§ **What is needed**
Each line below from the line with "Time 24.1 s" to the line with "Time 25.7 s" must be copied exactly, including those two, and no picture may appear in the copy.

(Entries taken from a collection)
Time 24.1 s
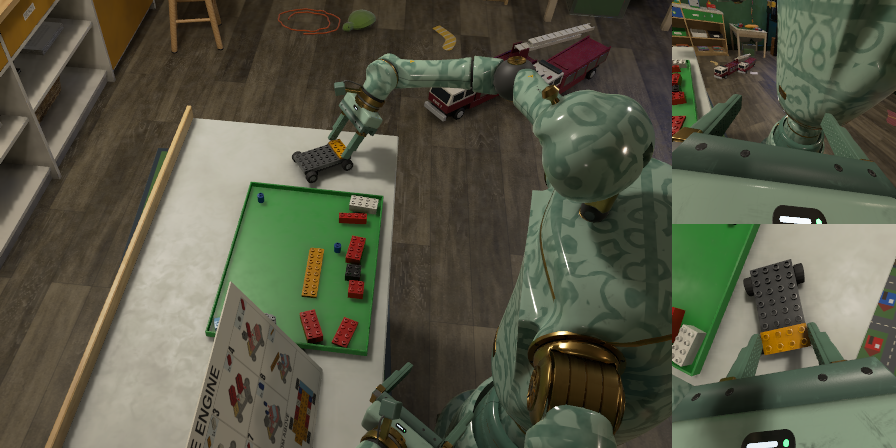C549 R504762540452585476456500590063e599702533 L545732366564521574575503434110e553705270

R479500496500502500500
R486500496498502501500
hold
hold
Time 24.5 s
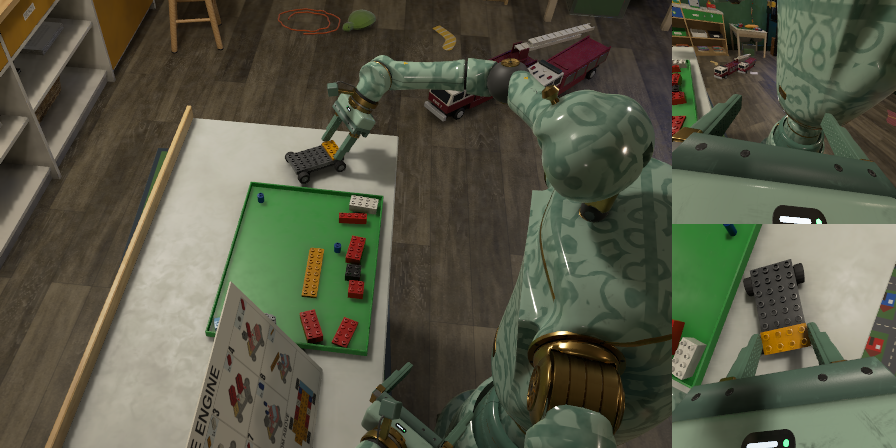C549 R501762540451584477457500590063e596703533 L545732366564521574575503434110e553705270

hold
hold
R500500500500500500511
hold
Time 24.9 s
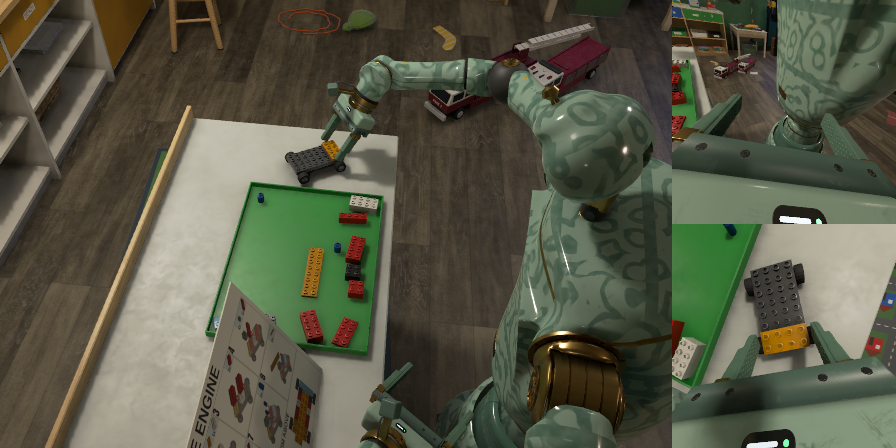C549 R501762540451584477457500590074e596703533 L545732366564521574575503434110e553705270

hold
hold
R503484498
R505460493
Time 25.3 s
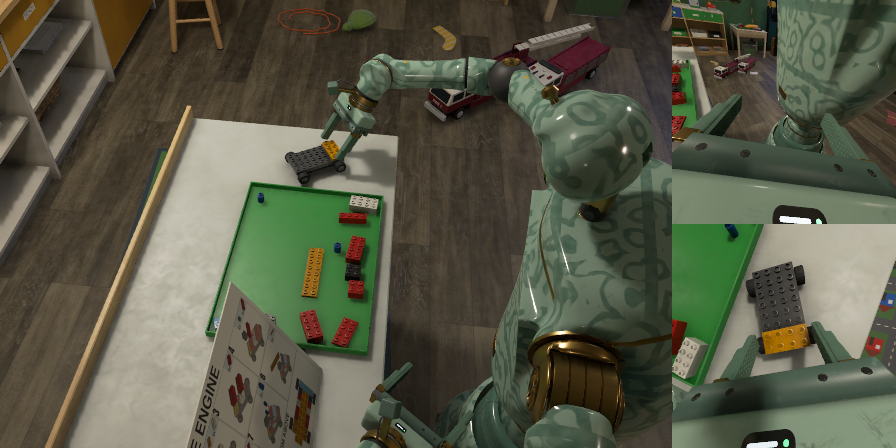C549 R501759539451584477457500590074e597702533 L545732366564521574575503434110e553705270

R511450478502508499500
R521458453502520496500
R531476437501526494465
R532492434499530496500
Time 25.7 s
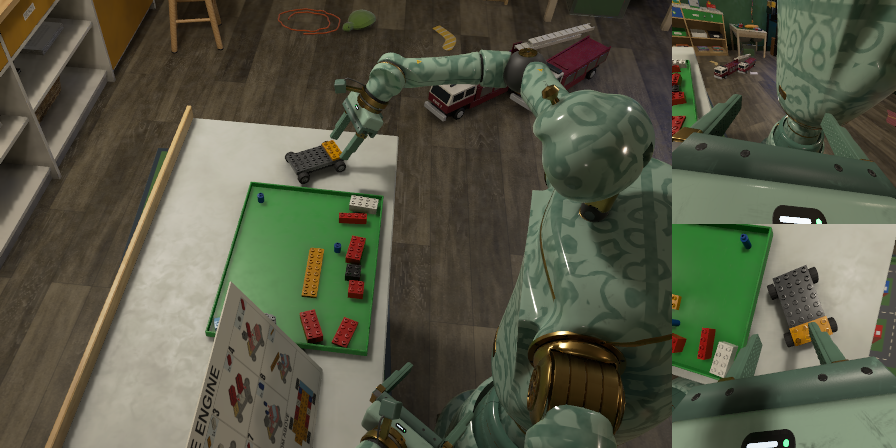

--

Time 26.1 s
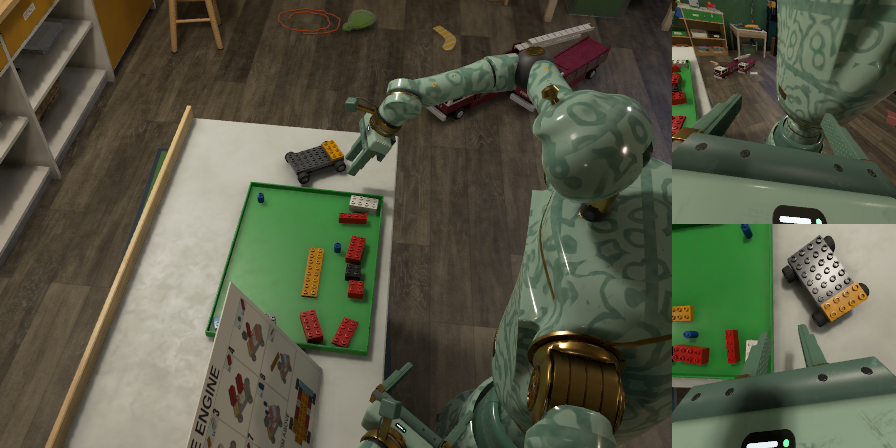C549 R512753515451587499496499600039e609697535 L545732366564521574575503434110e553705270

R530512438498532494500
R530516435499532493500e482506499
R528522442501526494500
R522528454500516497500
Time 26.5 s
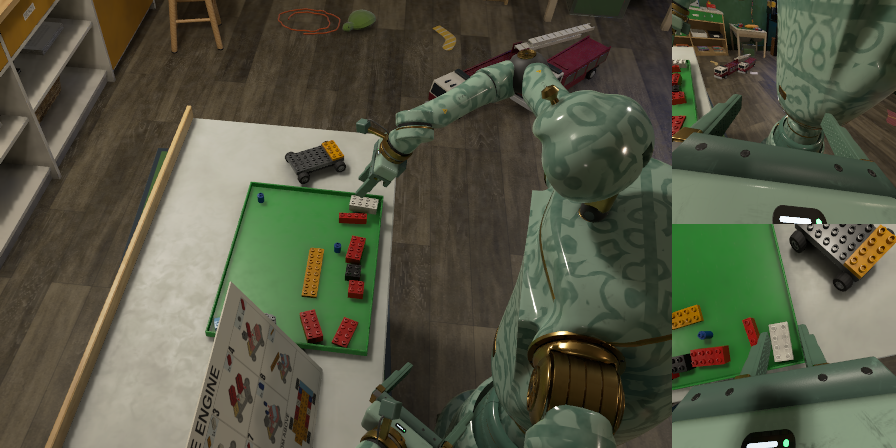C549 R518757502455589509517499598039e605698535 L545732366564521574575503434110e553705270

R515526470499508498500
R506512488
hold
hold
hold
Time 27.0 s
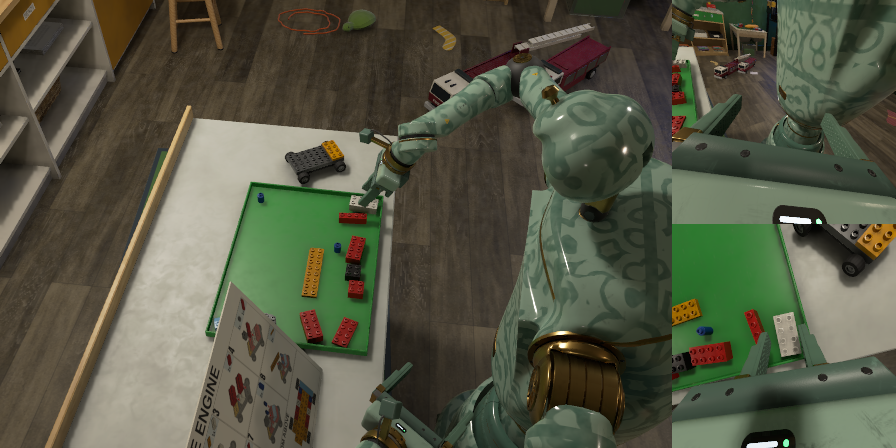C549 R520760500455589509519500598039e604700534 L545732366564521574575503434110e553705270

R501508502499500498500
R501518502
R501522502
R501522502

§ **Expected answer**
Time 24.1 s
C549 R504762540452585476456500590063e599702533 L545732366564521574575503434110e553705270

R479500496500502500500
R486500496498502501500
hold
hold
Time 24.5 s
C549 R501762540451584477457500590063e596703533 L545732366564521574575503434110e553705270

hold
hold
R500500500500500500511
hold
Time 24.9 s
C549 R501762540451584477457500590074e596703533 L545732366564521574575503434110e553705270

hold
hold
R503484498
R505460493
Time 25.3 s
C549 R501759539451584477457500590074e597702533 L545732366564521574575503434110e553705270

R511450478502508499500
R521458453502520496500
R531476437501526494465
R532492434499530496500
Time 25.7 s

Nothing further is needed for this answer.